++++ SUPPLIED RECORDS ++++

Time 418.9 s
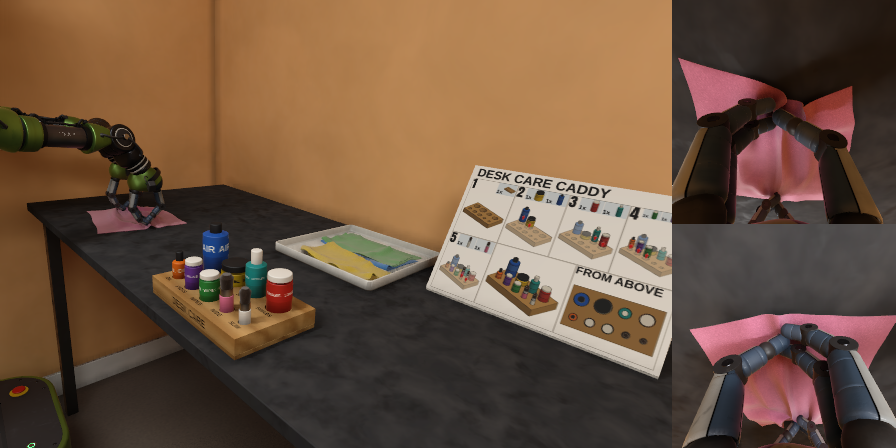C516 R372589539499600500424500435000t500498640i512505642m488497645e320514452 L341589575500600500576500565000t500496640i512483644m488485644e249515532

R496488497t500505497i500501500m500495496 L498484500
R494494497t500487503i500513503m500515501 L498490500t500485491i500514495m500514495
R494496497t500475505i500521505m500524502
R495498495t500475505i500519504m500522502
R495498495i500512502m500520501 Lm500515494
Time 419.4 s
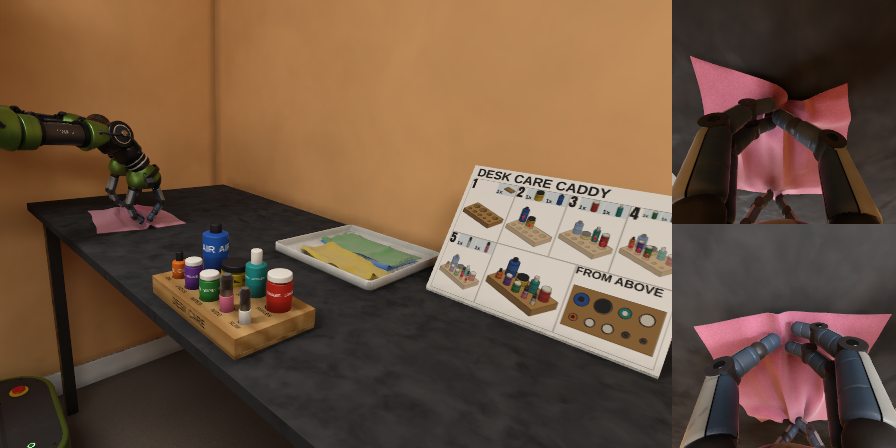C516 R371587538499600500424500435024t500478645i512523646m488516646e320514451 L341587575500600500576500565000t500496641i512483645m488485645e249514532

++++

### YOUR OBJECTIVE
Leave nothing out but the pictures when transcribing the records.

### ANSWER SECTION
Time 418.9 s
C516 R372589539499600500424500435000t500498640i512505642m488497645e320514452 L341589575500600500576500565000t500496640i512483644m488485644e249515532

R496488497t500505497i500501500m500495496 L498484500
R494494497t500487503i500513503m500515501 L498490500t500485491i500514495m500514495
R494496497t500475505i500521505m500524502
R495498495t500475505i500519504m500522502
R495498495i500512502m500520501 Lm500515494
Time 419.4 s
C516 R371587538499600500424500435024t500478645i512523646m488516646e320514451 L341587575500600500576500565000t500496641i512483645m488485645e249514532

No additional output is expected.